Dalam Mazhab Syafi’i, terdapat perbedaan yang signifikan antara konsep rukun dan wajib dalam ibadah haji. Hal ini tidak ditemukan dalam bab-bab lainnya. Kemungkinan hal ini dipengaruhi oleh perbedaan pendekatan dengan Mazhab Hanafi yang membedakan antara fardhu dan wajib.
Rukun haji, seperti ihram, wukuf, tawaf, sa’i, tahallul, dan tertib, harus dilaksanakan secara utuh tanpa ada yang ditinggalkan. Kegagalan dalam melaksanakan salah satu rukun haji dapat membuat ibadah haji menjadi rusak atau batal.
Sementara itu, wajib haji seperti ihram dari miqat, mabit di Muzdalifah dan Mina, lontar jumrah, tawaf wada’, haji ifrad, haji tamattu, atau qiran memiliki konsekuensi berbeda. Meskipun wajib haji juga harus dilaksanakan, namun jika ada yang terlupakan, haji masih dianggap sah dengan kewajiban membayar dam sebagai gantinya.

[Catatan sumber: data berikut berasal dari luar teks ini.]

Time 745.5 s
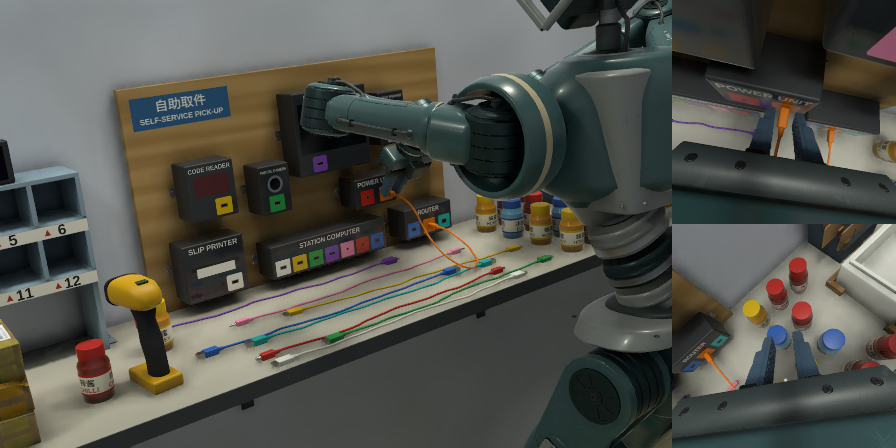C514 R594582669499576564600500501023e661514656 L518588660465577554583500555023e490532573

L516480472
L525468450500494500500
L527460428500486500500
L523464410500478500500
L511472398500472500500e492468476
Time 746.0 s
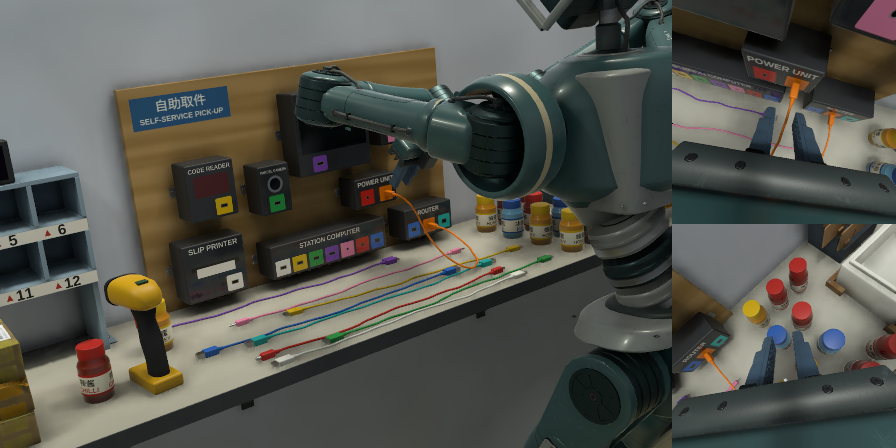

Jika dalam ibadah shalat, wajib haji dianggap mirip dengan sunnah ab’adh yang memiliki konsekuensi jika ditinggalkan. Bagi jamaah haji yang tidak melaksanakan wajib haji baik karena uzur maupun tanpa uzur, wajib membayar dam sebagai kompensasi.
Dari penjelasan di atas, dapat disimpulkan bahwa meninggalkan sebagian rukun haji memiliki konsekuensi yang berbeda dengan meninggalkan sebagian wajib haji. Rukun haji yang terlupakan akan membuat ibadah haji menjadi rusak atau batal, sementara wajib haji yang terlewatkan tidak akan mengakibatkan hal tersebut.
Kementerian Agama RI telah memberikan perhatian yang sungguh-sungguh terhadap pelaksanaan rukun dan wajib haji dari tahun ke tahun. Dengan memfasilitasi para jamaah haji asal Indonesia, Kemenag RI bertujuan untuk memastikan kelancaran dan kesahihan pelaksanaan ibadah haji sesuai dengan ajaran Mazhab Syafi’i.
Penting untuk dicatat bahwa perbedaan mendasar antara rukun dan wajib haji dalam Mazhab Syafi’i terletak pada konsekuensi hukum yang timbul jika ada yang terlupakan. Ini menjadi hal penting bagi para jamaah haji untuk memahami dengan baik agar ibadah haji mereka sah dan diterima di sisi Allah SWT.